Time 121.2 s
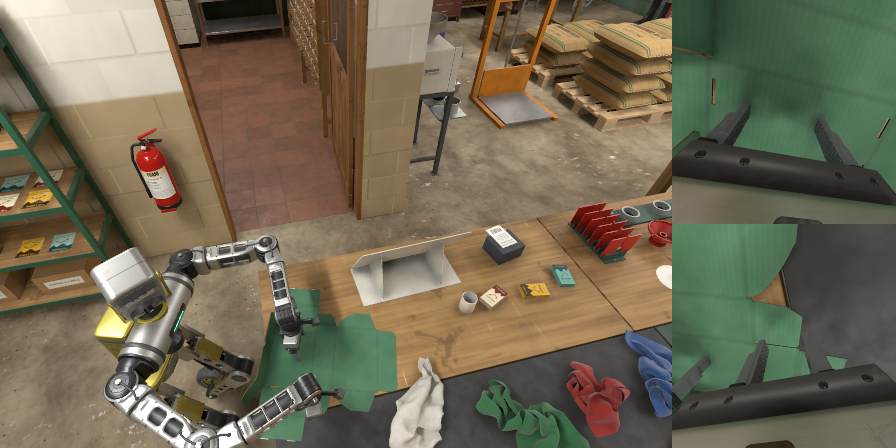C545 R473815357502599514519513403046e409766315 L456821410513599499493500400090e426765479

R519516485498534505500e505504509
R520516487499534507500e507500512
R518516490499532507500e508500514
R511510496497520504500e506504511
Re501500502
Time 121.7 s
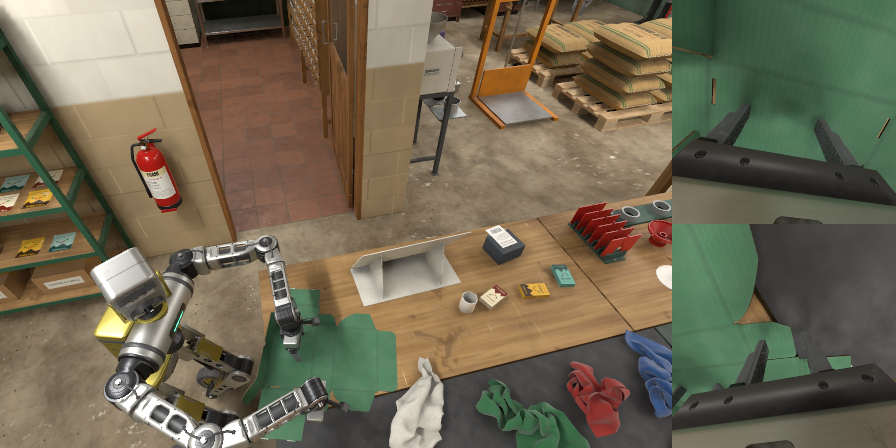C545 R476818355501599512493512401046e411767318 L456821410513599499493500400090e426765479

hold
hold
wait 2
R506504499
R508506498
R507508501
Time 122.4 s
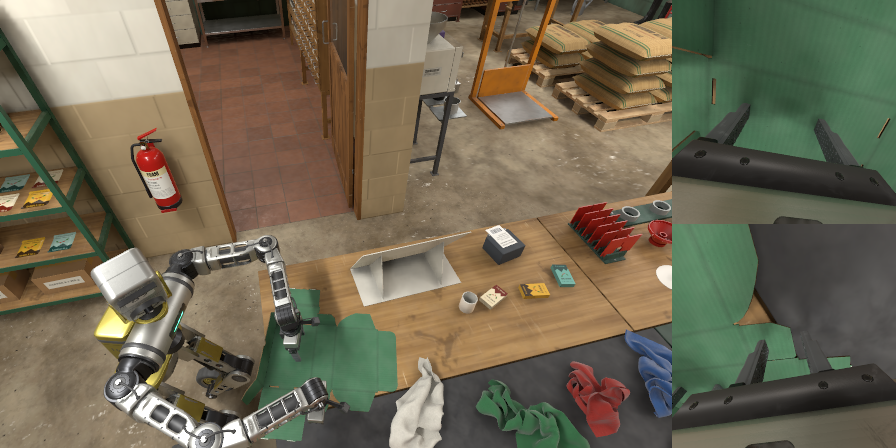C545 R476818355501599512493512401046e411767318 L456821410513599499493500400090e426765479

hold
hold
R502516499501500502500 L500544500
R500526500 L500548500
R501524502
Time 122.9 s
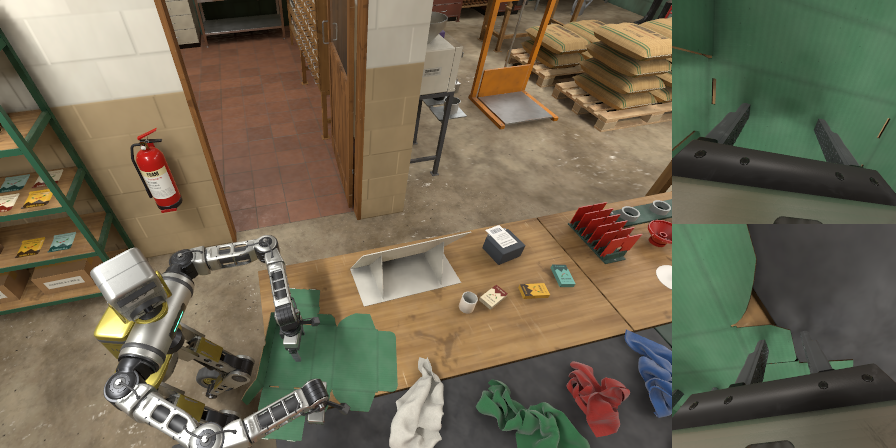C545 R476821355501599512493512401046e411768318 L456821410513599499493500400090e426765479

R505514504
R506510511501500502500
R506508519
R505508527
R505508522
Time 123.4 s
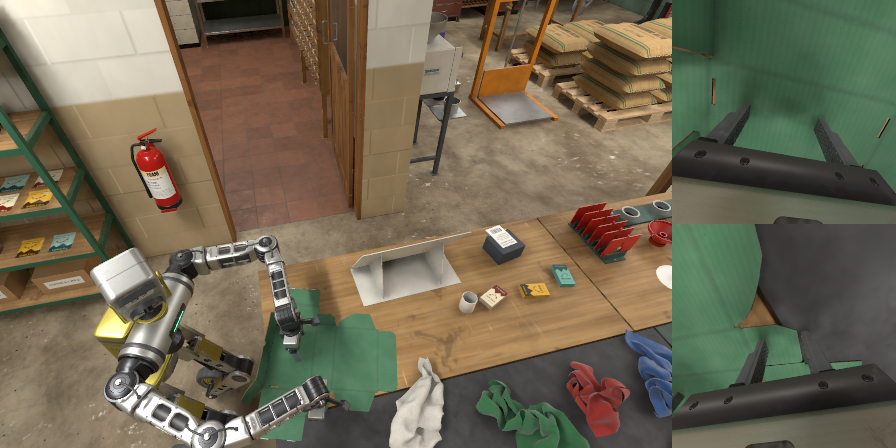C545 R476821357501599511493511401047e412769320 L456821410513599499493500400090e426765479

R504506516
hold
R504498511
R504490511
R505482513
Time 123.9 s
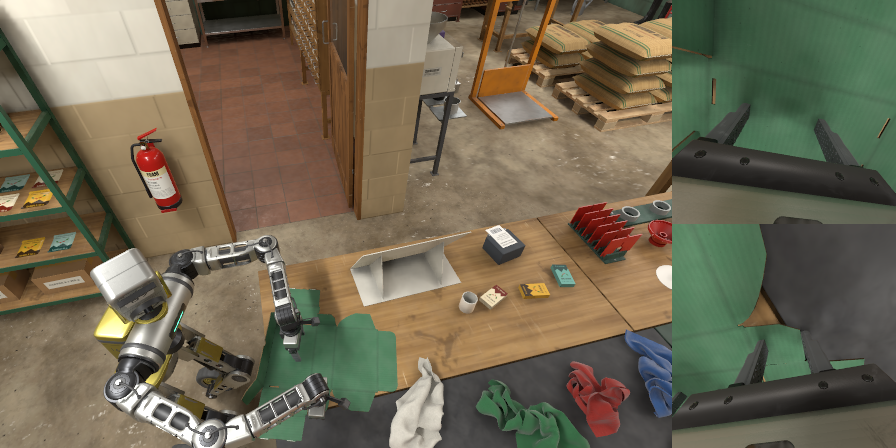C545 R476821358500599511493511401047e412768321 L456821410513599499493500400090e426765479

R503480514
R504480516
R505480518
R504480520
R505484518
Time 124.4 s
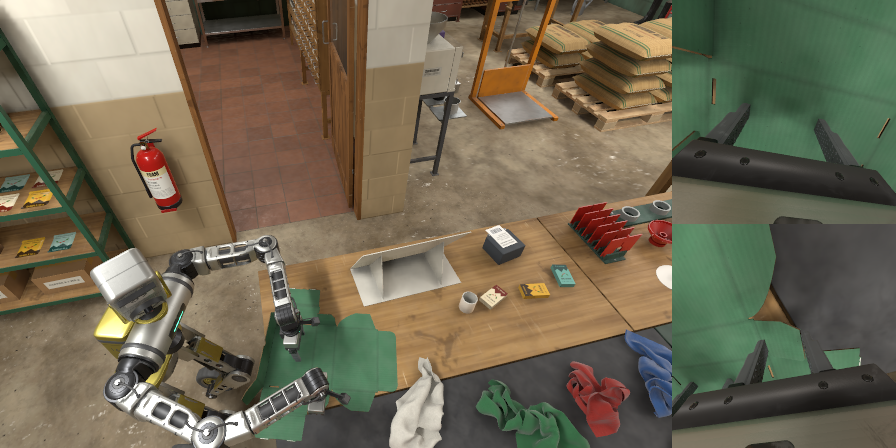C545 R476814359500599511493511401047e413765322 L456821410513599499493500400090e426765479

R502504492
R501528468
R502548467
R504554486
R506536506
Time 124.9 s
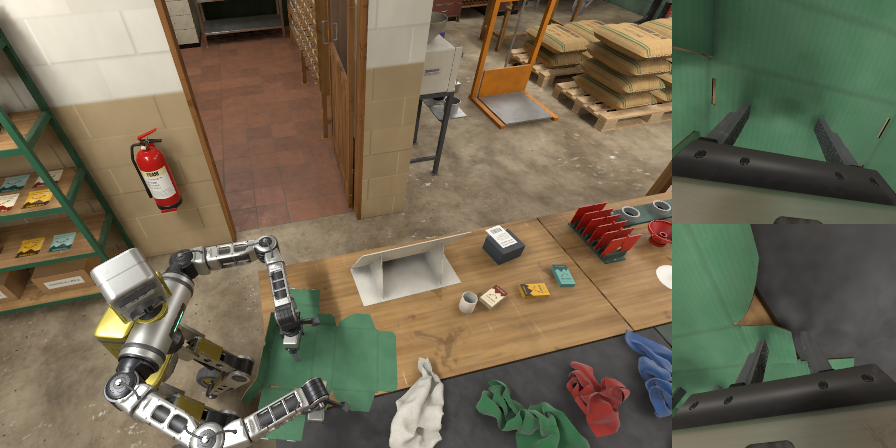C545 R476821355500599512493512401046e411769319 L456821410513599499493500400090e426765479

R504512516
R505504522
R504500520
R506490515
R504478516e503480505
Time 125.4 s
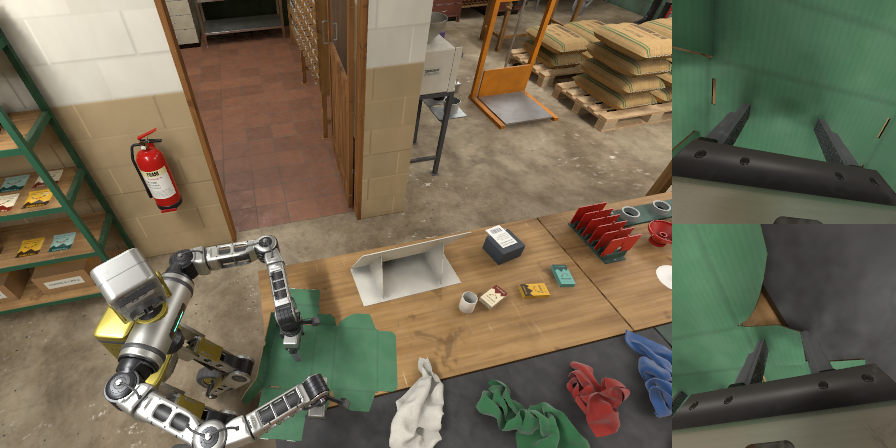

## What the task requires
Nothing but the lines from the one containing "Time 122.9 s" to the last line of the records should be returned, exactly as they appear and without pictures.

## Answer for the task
Time 122.9 s
C545 R476821355501599512493512401046e411768318 L456821410513599499493500400090e426765479

R505514504
R506510511501500502500
R506508519
R505508527
R505508522
Time 123.4 s
C545 R476821357501599511493511401047e412769320 L456821410513599499493500400090e426765479

R504506516
hold
R504498511
R504490511
R505482513
Time 123.9 s
C545 R476821358500599511493511401047e412768321 L456821410513599499493500400090e426765479

R503480514
R504480516
R505480518
R504480520
R505484518
Time 124.4 s
C545 R476814359500599511493511401047e413765322 L456821410513599499493500400090e426765479

R502504492
R501528468
R502548467
R504554486
R506536506
Time 124.9 s
C545 R476821355500599512493512401046e411769319 L456821410513599499493500400090e426765479

R504512516
R505504522
R504500520
R506490515
R504478516e503480505
Time 125.4 s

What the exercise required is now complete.